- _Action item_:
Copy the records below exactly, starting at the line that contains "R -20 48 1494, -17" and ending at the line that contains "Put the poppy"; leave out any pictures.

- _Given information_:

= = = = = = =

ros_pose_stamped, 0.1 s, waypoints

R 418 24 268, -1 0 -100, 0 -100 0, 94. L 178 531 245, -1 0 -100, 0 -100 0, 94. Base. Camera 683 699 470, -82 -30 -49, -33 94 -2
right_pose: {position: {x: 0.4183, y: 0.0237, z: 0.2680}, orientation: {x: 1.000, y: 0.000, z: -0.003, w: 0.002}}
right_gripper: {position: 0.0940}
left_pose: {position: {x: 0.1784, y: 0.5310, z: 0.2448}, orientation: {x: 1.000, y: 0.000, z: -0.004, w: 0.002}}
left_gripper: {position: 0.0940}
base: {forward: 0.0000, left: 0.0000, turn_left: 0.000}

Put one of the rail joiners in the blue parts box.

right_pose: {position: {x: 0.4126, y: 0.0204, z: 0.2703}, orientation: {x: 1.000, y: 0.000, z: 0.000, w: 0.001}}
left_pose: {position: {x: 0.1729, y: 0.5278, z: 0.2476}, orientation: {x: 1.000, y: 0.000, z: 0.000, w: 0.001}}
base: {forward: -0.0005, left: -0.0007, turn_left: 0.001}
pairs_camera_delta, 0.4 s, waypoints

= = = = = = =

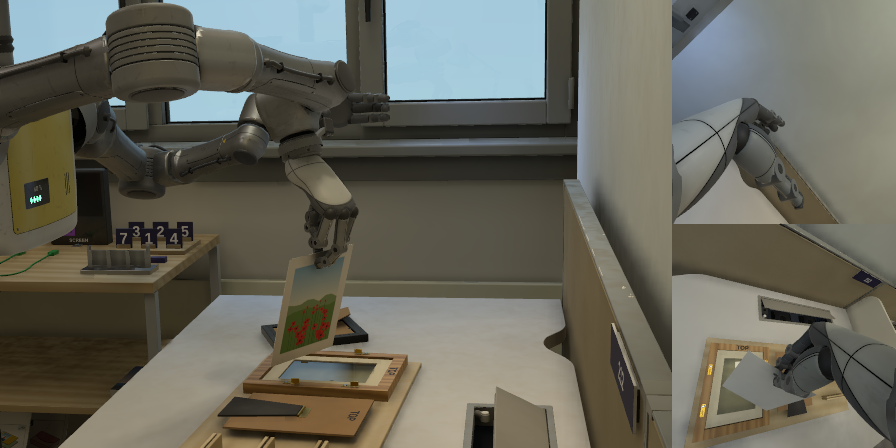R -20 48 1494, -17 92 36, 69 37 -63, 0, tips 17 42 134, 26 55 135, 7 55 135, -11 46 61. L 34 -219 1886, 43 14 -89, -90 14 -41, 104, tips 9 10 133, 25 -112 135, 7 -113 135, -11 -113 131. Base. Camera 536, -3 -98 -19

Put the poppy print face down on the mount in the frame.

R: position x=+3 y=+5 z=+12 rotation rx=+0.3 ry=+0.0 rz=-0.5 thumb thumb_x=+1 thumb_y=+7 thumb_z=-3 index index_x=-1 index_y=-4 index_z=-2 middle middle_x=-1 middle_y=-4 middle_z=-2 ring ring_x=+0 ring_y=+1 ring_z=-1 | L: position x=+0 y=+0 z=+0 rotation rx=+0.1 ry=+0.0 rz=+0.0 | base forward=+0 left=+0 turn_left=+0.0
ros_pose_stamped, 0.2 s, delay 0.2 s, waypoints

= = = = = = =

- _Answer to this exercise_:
R -20 48 1494, -17 92 36, 69 37 -63, 0, tips 17 42 134, 26 55 135, 7 55 135, -11 46 61. L 34 -219 1886, 43 14 -89, -90 14 -41, 104, tips 9 10 133, 25 -112 135, 7 -113 135, -11 -113 131. Base. Camera 536, -3 -98 -19

Put the poppy print face down on the mount in the frame.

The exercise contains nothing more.